Saltwater could be running down some slopes of Mars every spring, researchers suggest.
Such a finding would suggest new directions to search for any life that still existed on the Red Planet.
Clusters of dark, narrow lines that periodically emerge and lengthen on slopes in the warmer regions suggest briny water on Mars might still be flowing in a few rare places on the planet's surface.
"This is water today, not in the past," study co-author Alfred McEwen, a planetary scientist at the University of Arizona, told Space.com.
A great deal of evidence on the Martian surface suggests the planet was wet and perhaps capable of supporting life in the past. Although frozen water has been detected near the surface in many middle-to-high latitudes, there has been no definitive evidence that liquid water still runs across its surface.
" Water today on Mars was suggested previously, but it's not clear if those claims withstood follow-up studies," McEwen added. "That may prove true with this case as well, but for now, this is the best candidate for water today on Mars."
Strange lines on Mars
The scientists discovered the strange lines after a University of Arizona student used a computer algorithm on pictures of the Martian surface taken by the High Resolution Imaging Science Experiment (HiRISE) on the Mars Reconnaissance Orbiter. The algorithm was capable of identifying subtle changes on Mars over time. The images covered a variety of latitudes and span across approximately three Martian years.
The student, Lujendra Ojha, said in a statement: "I was baffled when I first saw those features in the images after I had run them through my algorithm. We soon realized they were different from slope streaks that had been observed before. These are highly seasonal, and we observed some of them had grown by more than 200 meters (650 feet) in a matter of just two Earth months."
These fingerlike streaks extend down some slopes during the warmest months of the Martian year. They fade in winter, then re-emerge in the spring.
"What's most interesting to me is that it took so long to discover these details from images that were seen or acquired long ago but not examined in detail long ago," McEwen said. "It makes me wonder how many other things we're missing."
These features, called "recurring slope lineae," reach down steep slopes such as the rims of impact craters, usually on sides facing the equator. While they can be hundreds of feet long, they are only about 1.6 to 16 feet wide, much narrower than gullies seen in the past on Martian slopes.
The scientists detail their findings in Friday's issue of the journal Science.

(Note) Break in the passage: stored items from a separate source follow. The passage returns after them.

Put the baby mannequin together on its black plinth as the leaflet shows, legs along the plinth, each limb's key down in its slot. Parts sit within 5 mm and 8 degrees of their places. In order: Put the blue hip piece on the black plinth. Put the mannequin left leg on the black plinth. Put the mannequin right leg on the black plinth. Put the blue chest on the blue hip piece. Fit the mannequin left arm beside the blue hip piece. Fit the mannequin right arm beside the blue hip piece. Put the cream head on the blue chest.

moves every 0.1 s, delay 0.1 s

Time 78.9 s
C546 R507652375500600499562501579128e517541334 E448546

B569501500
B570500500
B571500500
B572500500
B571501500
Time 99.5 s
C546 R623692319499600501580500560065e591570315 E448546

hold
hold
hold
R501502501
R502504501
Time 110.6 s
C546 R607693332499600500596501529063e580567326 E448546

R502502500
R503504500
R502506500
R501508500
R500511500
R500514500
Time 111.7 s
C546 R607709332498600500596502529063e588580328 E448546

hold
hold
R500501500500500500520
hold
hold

Is saltwater flowing on Martian slopes?
The best explanation the researchers have produced so far for these features is that they are made by salty water, which would be capable of staying liquid at colder temperatures than pure water.

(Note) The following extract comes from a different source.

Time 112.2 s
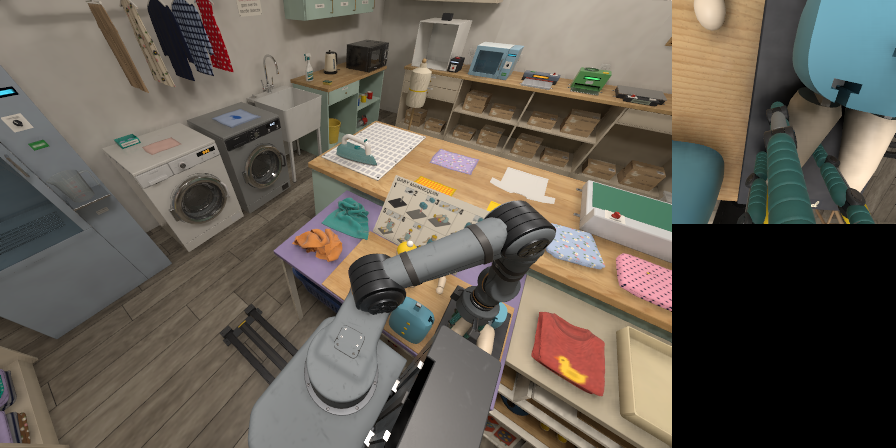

A flow started by briny water could rearrange grains or change surface roughness in a way that darkens its appearance. "The flows are not dark because of being wet," McEwen said.
How these streaks brighten again when temperatures drop is harder to explain. "It's a mystery now, but I think it's a solvable mystery with further observations and experiments," he said.
As to what the source of this water might be, "that is the $10,000 question," McEwen said. "It probably has to come from vapor, either from the atmosphere or from subsurface ground ice, or it's coming from brines in the crust that are stable over geological time. But it's all speculation right now — we wish we knew."
Implications for life hunt?
When it comes to looking for extant life on Mars, "researchers mostly have thought about the deep subsurface, but the cost and difficulty of bringing a drill rig to Mars is not really feasible," McEwen said. "However, if there is extant life on Mars, it might be accessible in these brines, which gives us a new direction as to where to go."
The researchers caution their observations are not proof of liquid saltwater on Mars.
Still, "we've been trying to come up with alternate ideas, maybe some sort of dry avalanching process, but none of them work," McEwen said. "Why does this only seem to happen at certain temperatures and latitudes, and why darken and fade? Briny water seems to be the most viable explanation for these observations so far."
McEwen added that the ExoMars mission from NASA and the European Space Agency, planned for launch in 2016, is aimed to detect trace gases in the Martian atmosphere, including water, and might see whether these features really are caused by brines. "It could look for local enrichment of water and see if it corresponds to the times and places of these streaks," he said.